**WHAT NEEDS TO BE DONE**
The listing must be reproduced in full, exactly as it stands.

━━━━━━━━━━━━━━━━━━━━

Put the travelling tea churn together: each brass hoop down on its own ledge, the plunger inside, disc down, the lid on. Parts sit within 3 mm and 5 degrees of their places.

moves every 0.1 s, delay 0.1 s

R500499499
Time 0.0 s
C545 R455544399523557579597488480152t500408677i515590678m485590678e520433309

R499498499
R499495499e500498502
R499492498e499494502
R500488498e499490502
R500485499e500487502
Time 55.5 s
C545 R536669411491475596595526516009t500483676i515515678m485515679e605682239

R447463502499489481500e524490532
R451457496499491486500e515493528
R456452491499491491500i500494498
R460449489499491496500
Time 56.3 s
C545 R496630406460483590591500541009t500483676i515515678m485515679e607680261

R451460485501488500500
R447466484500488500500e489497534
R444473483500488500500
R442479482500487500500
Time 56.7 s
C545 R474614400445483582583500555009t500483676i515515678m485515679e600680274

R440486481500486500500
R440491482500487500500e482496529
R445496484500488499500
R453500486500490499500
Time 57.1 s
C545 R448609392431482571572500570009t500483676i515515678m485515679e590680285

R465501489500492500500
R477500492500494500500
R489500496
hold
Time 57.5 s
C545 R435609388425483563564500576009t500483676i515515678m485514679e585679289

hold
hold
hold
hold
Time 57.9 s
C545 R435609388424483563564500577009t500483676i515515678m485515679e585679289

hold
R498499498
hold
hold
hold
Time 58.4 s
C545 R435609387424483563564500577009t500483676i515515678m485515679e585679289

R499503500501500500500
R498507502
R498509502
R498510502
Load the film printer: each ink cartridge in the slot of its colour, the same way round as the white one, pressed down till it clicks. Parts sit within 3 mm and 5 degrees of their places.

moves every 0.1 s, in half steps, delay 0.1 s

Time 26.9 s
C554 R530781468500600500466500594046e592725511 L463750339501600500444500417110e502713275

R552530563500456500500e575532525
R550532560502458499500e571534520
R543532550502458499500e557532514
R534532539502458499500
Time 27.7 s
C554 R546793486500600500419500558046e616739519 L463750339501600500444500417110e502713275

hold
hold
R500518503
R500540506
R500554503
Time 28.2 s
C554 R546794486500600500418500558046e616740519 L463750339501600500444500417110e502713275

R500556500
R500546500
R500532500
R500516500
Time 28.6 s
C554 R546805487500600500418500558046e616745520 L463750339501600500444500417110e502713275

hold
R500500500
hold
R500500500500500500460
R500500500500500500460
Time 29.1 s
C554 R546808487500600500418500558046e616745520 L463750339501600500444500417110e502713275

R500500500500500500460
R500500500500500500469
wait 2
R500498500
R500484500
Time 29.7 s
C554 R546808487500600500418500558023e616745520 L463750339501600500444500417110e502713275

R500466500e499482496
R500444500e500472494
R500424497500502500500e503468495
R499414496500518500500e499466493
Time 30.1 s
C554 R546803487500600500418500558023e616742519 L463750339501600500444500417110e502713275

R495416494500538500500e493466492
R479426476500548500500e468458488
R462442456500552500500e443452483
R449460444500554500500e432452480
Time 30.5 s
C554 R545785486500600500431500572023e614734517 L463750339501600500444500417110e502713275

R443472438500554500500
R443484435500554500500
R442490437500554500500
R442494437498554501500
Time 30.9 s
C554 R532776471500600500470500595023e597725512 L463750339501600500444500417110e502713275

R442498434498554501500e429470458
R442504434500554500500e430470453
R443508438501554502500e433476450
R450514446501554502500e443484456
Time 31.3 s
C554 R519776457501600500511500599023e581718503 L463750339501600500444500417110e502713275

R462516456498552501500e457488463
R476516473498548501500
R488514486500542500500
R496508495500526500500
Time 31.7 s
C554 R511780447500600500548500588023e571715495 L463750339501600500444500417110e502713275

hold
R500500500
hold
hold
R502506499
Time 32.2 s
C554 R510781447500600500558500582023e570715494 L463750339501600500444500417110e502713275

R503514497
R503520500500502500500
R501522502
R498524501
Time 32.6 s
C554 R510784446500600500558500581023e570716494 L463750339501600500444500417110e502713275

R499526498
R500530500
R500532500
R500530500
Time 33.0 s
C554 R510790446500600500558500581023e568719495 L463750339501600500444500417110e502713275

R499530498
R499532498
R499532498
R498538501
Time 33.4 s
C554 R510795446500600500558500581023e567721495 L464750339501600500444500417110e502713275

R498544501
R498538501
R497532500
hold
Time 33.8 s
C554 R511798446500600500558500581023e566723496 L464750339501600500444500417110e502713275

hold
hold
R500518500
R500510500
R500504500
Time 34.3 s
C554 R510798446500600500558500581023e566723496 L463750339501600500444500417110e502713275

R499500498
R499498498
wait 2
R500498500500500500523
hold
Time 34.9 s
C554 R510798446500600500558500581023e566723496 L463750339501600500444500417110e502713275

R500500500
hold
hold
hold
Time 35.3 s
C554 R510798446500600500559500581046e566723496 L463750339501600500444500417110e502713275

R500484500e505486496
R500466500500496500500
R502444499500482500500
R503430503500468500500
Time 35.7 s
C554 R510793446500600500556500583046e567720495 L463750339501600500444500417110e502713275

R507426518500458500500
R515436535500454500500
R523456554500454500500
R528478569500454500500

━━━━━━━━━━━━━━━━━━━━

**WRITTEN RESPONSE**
Put the travelling tea churn together: each brass hoop down on its own ledge, the plunger inside, disc down, the lid on. Parts sit within 3 mm and 5 degrees of their places.

moves every 0.1 s, delay 0.1 s

R500499499
Time 0.0 s
C545 R455544399523557579597488480152t500408677i515590678m485590678e520433309

R499498499
R499495499e500498502
R499492498e499494502
R500488498e499490502
R500485499e500487502
Time 55.5 s
C545 R536669411491475596595526516009t500483676i515515678m485515679e605682239

R447463502499489481500e524490532
R451457496499491486500e515493528
R456452491499491491500i500494498
R460449489499491496500
Time 56.3 s
C545 R496630406460483590591500541009t500483676i515515678m485515679e607680261

R451460485501488500500
R447466484500488500500e489497534
R444473483500488500500
R442479482500487500500
Time 56.7 s
C545 R474614400445483582583500555009t500483676i515515678m485515679e600680274

R440486481500486500500
R440491482500487500500e482496529
R445496484500488499500
R453500486500490499500
Time 57.1 s
C545 R448609392431482571572500570009t500483676i515515678m485515679e590680285

R465501489500492500500
R477500492500494500500
R489500496
hold
Time 57.5 s
C545 R435609388425483563564500576009t500483676i515515678m485514679e585679289

hold
hold
hold
hold
Time 57.9 s
C545 R435609388424483563564500577009t500483676i515515678m485515679e585679289

hold
R498499498
hold
hold
hold
Time 58.4 s
C545 R435609387424483563564500577009t500483676i515515678m485515679e585679289

R499503500501500500500
R498507502
R498509502
R498510502
Load the film printer: each ink cartridge in the slot of its colour, the same way round as the white one, pressed down till it clicks. Parts sit within 3 mm and 5 degrees of their places.

moves every 0.1 s, in half steps, delay 0.1 s

Time 26.9 s
C554 R530781468500600500466500594046e592725511 L463750339501600500444500417110e502713275

R552530563500456500500e575532525
R550532560502458499500e571534520
R543532550502458499500e557532514
R534532539502458499500
Time 27.7 s
C554 R546793486500600500419500558046e616739519 L463750339501600500444500417110e502713275

hold
hold
R500518503
R500540506
R500554503
Time 28.2 s
C554 R546794486500600500418500558046e616740519 L463750339501600500444500417110e502713275

R500556500
R500546500
R500532500
R500516500
Time 28.6 s
C554 R546805487500600500418500558046e616745520 L463750339501600500444500417110e502713275

hold
R500500500
hold
R500500500500500500460
R500500500500500500460
Time 29.1 s
C554 R546808487500600500418500558046e616745520 L463750339501600500444500417110e502713275

R500500500500500500460
R500500500500500500469
wait 2
R500498500
R500484500
Time 29.7 s
C554 R546808487500600500418500558023e616745520 L463750339501600500444500417110e502713275

R500466500e499482496
R500444500e500472494
R500424497500502500500e503468495
R499414496500518500500e499466493
Time 30.1 s
C554 R546803487500600500418500558023e616742519 L463750339501600500444500417110e502713275

R495416494500538500500e493466492
R479426476500548500500e468458488
R462442456500552500500e443452483
R449460444500554500500e432452480
Time 30.5 s
C554 R545785486500600500431500572023e614734517 L463750339501600500444500417110e502713275

R443472438500554500500
R443484435500554500500
R442490437500554500500
R442494437498554501500
Time 30.9 s
C554 R532776471500600500470500595023e597725512 L463750339501600500444500417110e502713275

R442498434498554501500e429470458
R442504434500554500500e430470453
R443508438501554502500e433476450
R450514446501554502500e443484456
Time 31.3 s
C554 R519776457501600500511500599023e581718503 L463750339501600500444500417110e502713275

R462516456498552501500e457488463
R476516473498548501500
R488514486500542500500
R496508495500526500500
Time 31.7 s
C554 R511780447500600500548500588023e571715495 L463750339501600500444500417110e502713275

hold
R500500500
hold
hold
R502506499
Time 32.2 s
C554 R510781447500600500558500582023e570715494 L463750339501600500444500417110e502713275

R503514497
R503520500500502500500
R501522502
R498524501
Time 32.6 s
C554 R510784446500600500558500581023e570716494 L463750339501600500444500417110e502713275

R499526498
R500530500
R500532500
R500530500
Time 33.0 s
C554 R510790446500600500558500581023e568719495 L463750339501600500444500417110e502713275

R499530498
R499532498
R499532498
R498538501
Time 33.4 s
C554 R510795446500600500558500581023e567721495 L464750339501600500444500417110e502713275

R498544501
R498538501
R497532500
hold
Time 33.8 s
C554 R511798446500600500558500581023e566723496 L464750339501600500444500417110e502713275

hold
hold
R500518500
R500510500
R500504500
Time 34.3 s
C554 R510798446500600500558500581023e566723496 L463750339501600500444500417110e502713275

R499500498
R499498498
wait 2
R500498500500500500523
hold
Time 34.9 s
C554 R510798446500600500558500581023e566723496 L463750339501600500444500417110e502713275

R500500500
hold
hold
hold
Time 35.3 s
C554 R510798446500600500559500581046e566723496 L463750339501600500444500417110e502713275

R500484500e505486496
R500466500500496500500
R502444499500482500500
R503430503500468500500
Time 35.7 s
C554 R510793446500600500556500583046e567720495 L463750339501600500444500417110e502713275

R507426518500458500500
R515436535500454500500
R523456554500454500500
R528478569500454500500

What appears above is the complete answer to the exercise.